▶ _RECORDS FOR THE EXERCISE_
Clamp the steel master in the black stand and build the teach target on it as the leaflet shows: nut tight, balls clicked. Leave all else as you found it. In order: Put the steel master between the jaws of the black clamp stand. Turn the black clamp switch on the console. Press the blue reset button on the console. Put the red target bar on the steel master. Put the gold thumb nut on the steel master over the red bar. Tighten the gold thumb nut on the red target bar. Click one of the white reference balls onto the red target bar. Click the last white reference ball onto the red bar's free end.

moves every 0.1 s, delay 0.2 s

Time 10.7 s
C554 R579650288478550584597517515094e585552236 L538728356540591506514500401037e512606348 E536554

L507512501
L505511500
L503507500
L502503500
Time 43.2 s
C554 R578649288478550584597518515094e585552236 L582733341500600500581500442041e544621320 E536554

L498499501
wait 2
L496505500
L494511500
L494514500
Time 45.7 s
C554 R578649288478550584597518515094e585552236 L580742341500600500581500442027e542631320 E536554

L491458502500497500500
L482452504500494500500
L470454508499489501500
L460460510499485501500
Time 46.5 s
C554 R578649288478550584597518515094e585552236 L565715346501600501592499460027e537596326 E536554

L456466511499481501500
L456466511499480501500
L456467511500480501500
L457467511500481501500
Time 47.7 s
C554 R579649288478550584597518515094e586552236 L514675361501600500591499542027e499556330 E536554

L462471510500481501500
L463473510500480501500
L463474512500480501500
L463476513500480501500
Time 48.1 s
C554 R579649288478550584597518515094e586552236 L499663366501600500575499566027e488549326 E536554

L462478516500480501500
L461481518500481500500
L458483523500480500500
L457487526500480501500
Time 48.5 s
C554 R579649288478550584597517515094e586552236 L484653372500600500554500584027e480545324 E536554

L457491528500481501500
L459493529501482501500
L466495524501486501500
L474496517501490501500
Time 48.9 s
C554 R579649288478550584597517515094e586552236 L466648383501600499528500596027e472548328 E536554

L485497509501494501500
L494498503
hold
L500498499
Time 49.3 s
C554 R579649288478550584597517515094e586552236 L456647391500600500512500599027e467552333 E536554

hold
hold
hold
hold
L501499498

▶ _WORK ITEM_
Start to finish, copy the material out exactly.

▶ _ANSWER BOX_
Clamp the steel master in the black stand and build the teach target on it as the leaflet shows: nut tight, balls clicked. Leave all else as you found it. In order: Put the steel master between the jaws of the black clamp stand. Turn the black clamp switch on the console. Press the blue reset button on the console. Put the red target bar on the steel master. Put the gold thumb nut on the steel master over the red bar. Tighten the gold thumb nut on the red target bar. Click one of the white reference balls onto the red target bar. Click the last white reference ball onto the red bar's free end.

moves every 0.1 s, delay 0.2 s

Time 10.7 s
C554 R579650288478550584597517515094e585552236 L538728356540591506514500401037e512606348 E536554

L507512501
L505511500
L503507500
L502503500
Time 43.2 s
C554 R578649288478550584597518515094e585552236 L582733341500600500581500442041e544621320 E536554

L498499501
wait 2
L496505500
L494511500
L494514500
Time 45.7 s
C554 R578649288478550584597518515094e585552236 L580742341500600500581500442027e542631320 E536554

L491458502500497500500
L482452504500494500500
L470454508499489501500
L460460510499485501500
Time 46.5 s
C554 R578649288478550584597518515094e585552236 L565715346501600501592499460027e537596326 E536554

L456466511499481501500
L456466511499480501500
L456467511500480501500
L457467511500481501500
Time 47.7 s
C554 R579649288478550584597518515094e586552236 L514675361501600500591499542027e499556330 E536554

L462471510500481501500
L463473510500480501500
L463474512500480501500
L463476513500480501500
Time 48.1 s
C554 R579649288478550584597518515094e586552236 L499663366501600500575499566027e488549326 E536554

L462478516500480501500
L461481518500481500500
L458483523500480500500
L457487526500480501500
Time 48.5 s
C554 R579649288478550584597517515094e586552236 L484653372500600500554500584027e480545324 E536554

L457491528500481501500
L459493529501482501500
L466495524501486501500
L474496517501490501500
Time 48.9 s
C554 R579649288478550584597517515094e586552236 L466648383501600499528500596027e472548328 E536554

L485497509501494501500
L494498503
hold
L500498499
Time 49.3 s
C554 R579649288478550584597517515094e586552236 L456647391500600500512500599027e467552333 E536554

hold
hold
hold
hold
L501499498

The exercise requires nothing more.